Elle traversa la foule sans prêter attention à quiconque, sortit sous la verrière, héla un taxi et lui ordonna de la conduire à l’hôtel Continental, rue de Castiglione.

Arrivée à destination, elle ne parut pas s’apercevoir du regard vaguement dédaigneux du voiturier qui lui ouvrit la portière et lui commanda, sèchement, de prendre ses bagages.

À la réception, elle demanda une chambre pour une durée indéterminée sans se soucier de l’œil inquisiteur du préposé, mais sur un ton qui n’admettait pas de réplique. Après quoi, elle ôta ses gants et tira de son sac de cuir noir un stylo pour rédiger calmement sa fiche d’hôtel, puis se détourna et suivit le groom que le réceptionniste venait d’appeler d’un signe de la main. Ce fut seulement quand la voyageuse eut disparu dans l’ascenseur que celui-ci donna libre cours à sa curiosité. La petite fiche de papier ivoire annonçait : Mina Van Zelden. Secrétaire. Venant de Venise…



CHAPITRE X


DANS LA GUEULE DU LOUP

Parvenue dans sa chambre dont les fenêtres donnaient sur le jardin des Tuileries, la voyageuse en ouvrit une pour respirer un moment l’air joyeusement ensoleillé du matin puis défit sa valise, rangea ses vêtements, gardant seulement une rechange de linge, sonna pour demander qu’on lui serve un petit déjeuner, fit couler un bain et alla s’enfermer dans la salle de bains.

Quand elle revint enveloppée dans un peignoir en tissu éponge, son reflet dans le miroir ancien placé au-dessus d’une console la saisit et elle resta là un instant à se regarder, ce à quoi elle s’était refusée en faisant sa toilette. Elle eut peine à se reconnaître. Elle était si pâle que ses yeux ressemblaient à des trous d’ombre. Plus pâle peut-être à cause de ses cheveux bruns qu’elle venait de libérer du bonnet de caoutchouc. Et puis ce pli amer au coin de la bouche… Mais était-ce vraiment le temps de s’apitoyer sur elle-même ?
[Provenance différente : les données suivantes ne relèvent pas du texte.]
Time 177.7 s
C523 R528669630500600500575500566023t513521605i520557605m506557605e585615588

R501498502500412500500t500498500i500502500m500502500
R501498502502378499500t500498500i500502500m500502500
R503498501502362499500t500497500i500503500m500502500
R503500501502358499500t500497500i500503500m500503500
Brusquement elle tourna le dos à la déplaisante image et s’installa devant la table qu’on lui avait servie pendant son bain. Elle n’avait pas vraiment faim mais elle savait qu’elle allait avoir besoin de forces. Et puis le café était bon et sa chaleur lui fit du bien.

Restaurée, elle se rhabilla, se recoiffa en bandeaux avec un chignon tordu sur la nuque, remit son chapeau, son manteau, ses grandes lunettes qui la rassuraient comme si elle portail un masque, prit son sac, l’épaisse serviette de cuir, sortit de sa chambre et quitta l’hôtel…
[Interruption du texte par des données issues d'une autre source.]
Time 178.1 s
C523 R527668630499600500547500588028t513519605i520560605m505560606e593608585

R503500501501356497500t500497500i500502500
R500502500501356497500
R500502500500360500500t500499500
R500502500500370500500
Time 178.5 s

Elle n’alla pas loin : simplement jusqu’au bureau de poste de la rue de Castiglione où elle demanda un numéro de téléphone. Ses instructions spécifiaient qu’elle ne devait en aucun cas appeler de l’hôtel. Le numéro dépendait du standard Marcadet, mais elle ignorait dans quelle demeure il aboutissait et devait se contenter de demander Luis. Elle l’obtint d’ailleurs presque aussitôt et le dialogue s’engagea :

— Vous venez d’arriver ? demanda une voix masculine à l’accent ibérique.

— Oui.

— Où êtes-vous descendue ?

— Hôtel Continental, rue de…

— Je sais où c’est. Sous quel nom ?

— Mina Van Zelden.

Elle entendit un ricanement désagréable :

— Vous n’auriez pas pu trouver plus simple ? Vous autres aristocrates, il vous faut toujours des noms à tiroirs…
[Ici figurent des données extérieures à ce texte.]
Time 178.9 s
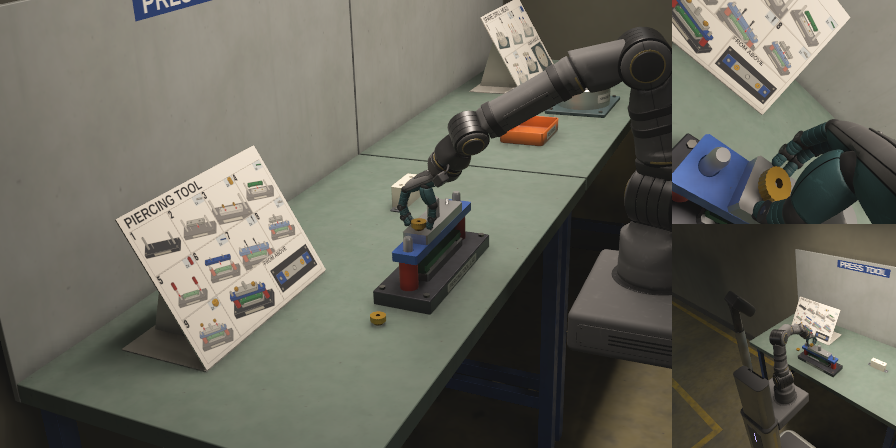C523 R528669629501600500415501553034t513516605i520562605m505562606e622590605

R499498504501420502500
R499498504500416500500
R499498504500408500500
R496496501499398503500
— Je connais bien celui-là.

— Bon. Peu importe. Vous avez ce qu’on vous a demandé ?

— Oui.

— Tout y est ?

— Tout.

— Bien. Alors maintenant écoutez ! Vous allez rentrer à votre hôtel et y rester sans bouger jusqu’à ce soir. À neuf heures, vous sortirez sous les arcades de la rue de Rivoli en vous arrêtant au coin de la rue Rouget-de-l’Isle. Une voiture viendra vous prendre mais jusque-là vous ne communiquerez avec personne. Compris ?

— Si par personne vous entendez la police, soyez tranquille.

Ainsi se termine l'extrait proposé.